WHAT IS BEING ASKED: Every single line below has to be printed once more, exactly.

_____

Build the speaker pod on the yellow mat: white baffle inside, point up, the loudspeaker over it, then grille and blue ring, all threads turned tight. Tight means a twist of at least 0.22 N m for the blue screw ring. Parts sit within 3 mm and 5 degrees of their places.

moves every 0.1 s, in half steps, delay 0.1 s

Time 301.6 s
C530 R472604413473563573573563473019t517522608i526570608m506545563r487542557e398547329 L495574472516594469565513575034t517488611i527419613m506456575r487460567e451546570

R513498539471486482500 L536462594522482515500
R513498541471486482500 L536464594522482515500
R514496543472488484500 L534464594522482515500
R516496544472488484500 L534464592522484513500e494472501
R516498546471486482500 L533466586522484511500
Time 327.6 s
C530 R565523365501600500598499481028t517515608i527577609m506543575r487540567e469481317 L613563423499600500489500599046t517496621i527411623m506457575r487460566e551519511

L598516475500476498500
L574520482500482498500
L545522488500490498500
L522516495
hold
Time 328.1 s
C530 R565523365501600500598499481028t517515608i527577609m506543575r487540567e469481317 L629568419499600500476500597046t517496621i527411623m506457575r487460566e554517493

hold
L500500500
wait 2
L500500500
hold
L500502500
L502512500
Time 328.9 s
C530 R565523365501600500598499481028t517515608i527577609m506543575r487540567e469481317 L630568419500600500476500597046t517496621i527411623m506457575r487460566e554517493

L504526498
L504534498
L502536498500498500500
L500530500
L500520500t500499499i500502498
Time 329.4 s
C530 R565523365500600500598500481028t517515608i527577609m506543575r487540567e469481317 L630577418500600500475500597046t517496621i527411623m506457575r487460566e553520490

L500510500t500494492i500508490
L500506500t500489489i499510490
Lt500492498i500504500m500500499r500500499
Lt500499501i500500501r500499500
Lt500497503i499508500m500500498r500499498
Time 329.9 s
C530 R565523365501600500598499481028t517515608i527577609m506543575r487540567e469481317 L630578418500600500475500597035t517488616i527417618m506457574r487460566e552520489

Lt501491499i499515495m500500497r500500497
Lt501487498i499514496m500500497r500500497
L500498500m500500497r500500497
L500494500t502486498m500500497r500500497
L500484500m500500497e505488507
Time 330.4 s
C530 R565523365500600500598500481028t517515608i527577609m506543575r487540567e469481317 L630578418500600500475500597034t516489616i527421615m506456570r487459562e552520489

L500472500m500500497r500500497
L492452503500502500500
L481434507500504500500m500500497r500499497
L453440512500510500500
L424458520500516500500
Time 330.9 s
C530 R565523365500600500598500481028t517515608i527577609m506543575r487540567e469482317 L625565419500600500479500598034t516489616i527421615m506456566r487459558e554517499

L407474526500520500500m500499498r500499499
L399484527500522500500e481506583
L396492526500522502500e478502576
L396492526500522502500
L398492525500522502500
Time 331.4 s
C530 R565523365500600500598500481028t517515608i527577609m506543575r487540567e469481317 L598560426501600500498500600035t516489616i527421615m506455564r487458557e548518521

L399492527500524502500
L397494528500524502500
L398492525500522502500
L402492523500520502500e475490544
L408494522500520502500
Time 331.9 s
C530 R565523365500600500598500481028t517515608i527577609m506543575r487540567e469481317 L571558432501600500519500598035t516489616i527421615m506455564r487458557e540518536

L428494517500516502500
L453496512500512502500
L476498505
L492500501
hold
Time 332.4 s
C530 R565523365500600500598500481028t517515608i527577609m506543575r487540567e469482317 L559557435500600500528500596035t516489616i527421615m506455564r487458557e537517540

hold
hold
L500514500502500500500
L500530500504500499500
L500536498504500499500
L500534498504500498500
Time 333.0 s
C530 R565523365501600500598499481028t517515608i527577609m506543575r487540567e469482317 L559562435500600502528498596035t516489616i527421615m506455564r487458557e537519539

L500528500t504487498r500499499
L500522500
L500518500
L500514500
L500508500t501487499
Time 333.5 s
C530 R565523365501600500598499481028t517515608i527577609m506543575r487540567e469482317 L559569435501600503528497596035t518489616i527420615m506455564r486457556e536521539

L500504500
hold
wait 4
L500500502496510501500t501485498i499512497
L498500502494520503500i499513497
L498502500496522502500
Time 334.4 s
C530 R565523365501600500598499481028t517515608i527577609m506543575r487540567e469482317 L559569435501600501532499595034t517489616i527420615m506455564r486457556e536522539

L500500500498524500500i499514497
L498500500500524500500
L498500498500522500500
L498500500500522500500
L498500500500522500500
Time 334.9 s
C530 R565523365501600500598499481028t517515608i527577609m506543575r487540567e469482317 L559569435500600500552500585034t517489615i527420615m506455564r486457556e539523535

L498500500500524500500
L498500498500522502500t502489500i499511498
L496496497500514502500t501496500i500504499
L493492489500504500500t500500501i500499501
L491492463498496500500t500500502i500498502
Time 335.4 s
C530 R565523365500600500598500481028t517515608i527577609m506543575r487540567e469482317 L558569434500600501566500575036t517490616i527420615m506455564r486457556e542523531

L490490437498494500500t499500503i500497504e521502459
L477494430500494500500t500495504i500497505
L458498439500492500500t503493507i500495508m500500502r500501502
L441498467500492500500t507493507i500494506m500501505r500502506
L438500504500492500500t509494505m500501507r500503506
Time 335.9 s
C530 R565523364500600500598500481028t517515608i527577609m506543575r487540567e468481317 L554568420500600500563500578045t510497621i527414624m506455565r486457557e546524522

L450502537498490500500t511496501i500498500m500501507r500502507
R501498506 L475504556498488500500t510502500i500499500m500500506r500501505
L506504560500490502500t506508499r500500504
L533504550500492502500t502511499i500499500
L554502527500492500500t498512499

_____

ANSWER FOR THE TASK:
Build the speaker pod on the yellow mat: white baffle inside, point up, the loudspeaker over it, then grille and blue ring, all threads turned tight. Tight means a twist of at least 0.22 N m for the blue screw ring. Parts sit within 3 mm and 5 degrees of their places.

moves every 0.1 s, in half steps, delay 0.1 s

Time 301.6 s
C530 R472604413473563573573563473019t517522608i526570608m506545563r487542557e398547329 L495574472516594469565513575034t517488611i527419613m506456575r487460567e451546570

R513498539471486482500 L536462594522482515500
R513498541471486482500 L536464594522482515500
R514496543472488484500 L534464594522482515500
R516496544472488484500 L534464592522484513500e494472501
R516498546471486482500 L533466586522484511500
Time 327.6 s
C530 R565523365501600500598499481028t517515608i527577609m506543575r487540567e469481317 L613563423499600500489500599046t517496621i527411623m506457575r487460566e551519511

L598516475500476498500
L574520482500482498500
L545522488500490498500
L522516495
hold
Time 328.1 s
C530 R565523365501600500598499481028t517515608i527577609m506543575r487540567e469481317 L629568419499600500476500597046t517496621i527411623m506457575r487460566e554517493

hold
L500500500
wait 2
L500500500
hold
L500502500
L502512500
Time 328.9 s
C530 R565523365501600500598499481028t517515608i527577609m506543575r487540567e469481317 L630568419500600500476500597046t517496621i527411623m506457575r487460566e554517493

L504526498
L504534498
L502536498500498500500
L500530500
L500520500t500499499i500502498
Time 329.4 s
C530 R565523365500600500598500481028t517515608i527577609m506543575r487540567e469481317 L630577418500600500475500597046t517496621i527411623m506457575r487460566e553520490

L500510500t500494492i500508490
L500506500t500489489i499510490
Lt500492498i500504500m500500499r500500499
Lt500499501i500500501r500499500
Lt500497503i499508500m500500498r500499498
Time 329.9 s
C530 R565523365501600500598499481028t517515608i527577609m506543575r487540567e469481317 L630578418500600500475500597035t517488616i527417618m506457574r487460566e552520489

Lt501491499i499515495m500500497r500500497
Lt501487498i499514496m500500497r500500497
L500498500m500500497r500500497
L500494500t502486498m500500497r500500497
L500484500m500500497e505488507
Time 330.4 s
C530 R565523365500600500598500481028t517515608i527577609m506543575r487540567e469481317 L630578418500600500475500597034t516489616i527421615m506456570r487459562e552520489

L500472500m500500497r500500497
L492452503500502500500
L481434507500504500500m500500497r500499497
L453440512500510500500
L424458520500516500500
Time 330.9 s
C530 R565523365500600500598500481028t517515608i527577609m506543575r487540567e469482317 L625565419500600500479500598034t516489616i527421615m506456566r487459558e554517499

L407474526500520500500m500499498r500499499
L399484527500522500500e481506583
L396492526500522502500e478502576
L396492526500522502500
L398492525500522502500
Time 331.4 s
C530 R565523365500600500598500481028t517515608i527577609m506543575r487540567e469481317 L598560426501600500498500600035t516489616i527421615m506455564r487458557e548518521

L399492527500524502500
L397494528500524502500
L398492525500522502500
L402492523500520502500e475490544
L408494522500520502500
Time 331.9 s
C530 R565523365500600500598500481028t517515608i527577609m506543575r487540567e469481317 L571558432501600500519500598035t516489616i527421615m506455564r487458557e540518536

L428494517500516502500
L453496512500512502500
L476498505
L492500501
hold
Time 332.4 s
C530 R565523365500600500598500481028t517515608i527577609m506543575r487540567e469482317 L559557435500600500528500596035t516489616i527421615m506455564r487458557e537517540

hold
hold
L500514500502500500500
L500530500504500499500
L500536498504500499500
L500534498504500498500
Time 333.0 s
C530 R565523365501600500598499481028t517515608i527577609m506543575r487540567e469482317 L559562435500600502528498596035t516489616i527421615m506455564r487458557e537519539

L500528500t504487498r500499499
L500522500
L500518500
L500514500
L500508500t501487499
Time 333.5 s
C530 R565523365501600500598499481028t517515608i527577609m506543575r487540567e469482317 L559569435501600503528497596035t518489616i527420615m506455564r486457556e536521539

L500504500
hold
wait 4
L500500502496510501500t501485498i499512497
L498500502494520503500i499513497
L498502500496522502500
Time 334.4 s
C530 R565523365501600500598499481028t517515608i527577609m506543575r487540567e469482317 L559569435501600501532499595034t517489616i527420615m506455564r486457556e536522539

L500500500498524500500i499514497
L498500500500524500500
L498500498500522500500
L498500500500522500500
L498500500500522500500
Time 334.9 s
C530 R565523365501600500598499481028t517515608i527577609m506543575r487540567e469482317 L559569435500600500552500585034t517489615i527420615m506455564r486457556e539523535

L498500500500524500500
L498500498500522502500t502489500i499511498
L496496497500514502500t501496500i500504499
L493492489500504500500t500500501i500499501
L491492463498496500500t500500502i500498502
Time 335.4 s
C530 R565523365500600500598500481028t517515608i527577609m506543575r487540567e469482317 L558569434500600501566500575036t517490616i527420615m506455564r486457556e542523531

L490490437498494500500t499500503i500497504e521502459
L477494430500494500500t500495504i500497505
L458498439500492500500t503493507i500495508m500500502r500501502
L441498467500492500500t507493507i500494506m500501505r500502506
L438500504500492500500t509494505m500501507r500503506
Time 335.9 s
C530 R565523364500600500598500481028t517515608i527577609m506543575r487540567e468481317 L554568420500600500563500578045t510497621i527414624m506455565r486457557e546524522

L450502537498490500500t511496501i500498500m500501507r500502507
R501498506 L475504556498488500500t510502500i500499500m500500506r500501505
L506504560500490502500t506508499r500500504
L533504550500492502500t502511499i500499500
L554502527500492500500t498512499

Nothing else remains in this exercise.